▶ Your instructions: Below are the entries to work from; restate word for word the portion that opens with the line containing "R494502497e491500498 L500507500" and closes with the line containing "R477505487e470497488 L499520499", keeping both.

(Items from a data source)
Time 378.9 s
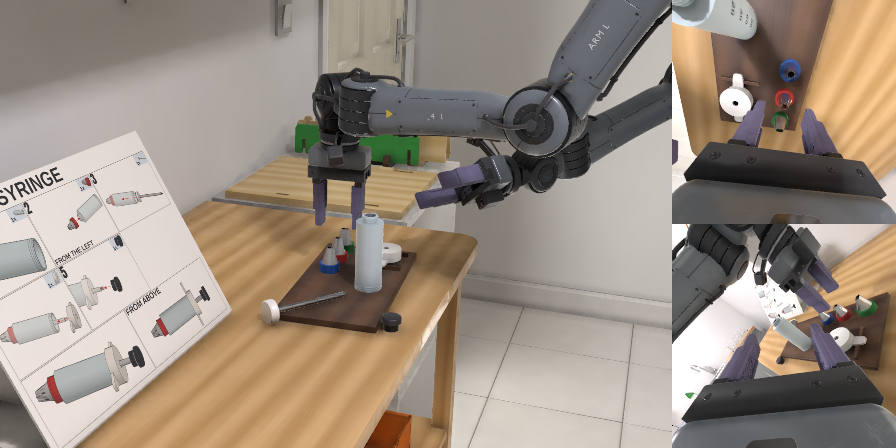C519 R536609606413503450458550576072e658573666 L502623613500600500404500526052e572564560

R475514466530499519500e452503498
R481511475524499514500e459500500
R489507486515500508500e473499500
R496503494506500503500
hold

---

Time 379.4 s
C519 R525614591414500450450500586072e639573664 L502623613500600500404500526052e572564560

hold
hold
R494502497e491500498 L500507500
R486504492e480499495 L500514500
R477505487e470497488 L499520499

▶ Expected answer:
R494502497e491500498 L500507500
R486504492e480499495 L500514500
R477505487e470497488 L499520499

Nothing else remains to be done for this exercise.